Em segundo lugar, observa-se
que a publicidade infantil é um estímulo ao consumismo desde a mais tenra
idade. O consumo de brinquedos e aparelhos eletrônicos modifica os hábitos
comportamentais de muitas crianças que, para conseguir acompanhar as novas
brincadeiras dos colegas, pedem presentes cada vez mais caros aos pais. Quando
esses não podem compra-los, as crianças podem ser vítimas de piadas maldosas
por parte dos outros, podendo também ser excluídas de determinados círculos de
amizade, o que prejudica o desenvolvimento emocional e psicológico dela.
Em decorrência disso, cabe ao
Governo Federal e ao terceiro setor a tarefa de reverter esse quadro. O
terceiro setor – composto por associações que buscam se organizar para
conseguir melhorias na sociedade – deve conscientizar, por meio de palestras e
grupos de discussão, os pais e os familiares das crianças para que discutam com
elas a respeito do consumismo e dos males disso.
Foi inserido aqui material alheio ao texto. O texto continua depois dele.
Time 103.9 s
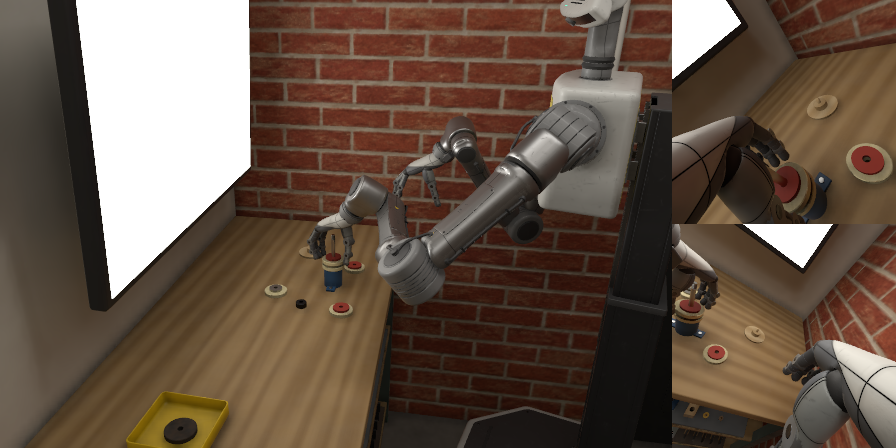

Por fim, o Estado deve regular
os conteúdos veiculados nas campanhas publicitárias, para que essas não tentem
convencer pessoas que ainda não têm o senso crítico desenvolvido. Além disso,
ele deve multar as empresas publicitárias que não respeitarem suas
determinações. Com esses atos, a publicidade infantil deixará de ser tão
prejudicial e as crianças brasileiras poderão crescer e se desenvolver de forma
mais saudável.
Trecho de redação de
Antônio Ivan Araújo. (Foto: Reprodução/G1)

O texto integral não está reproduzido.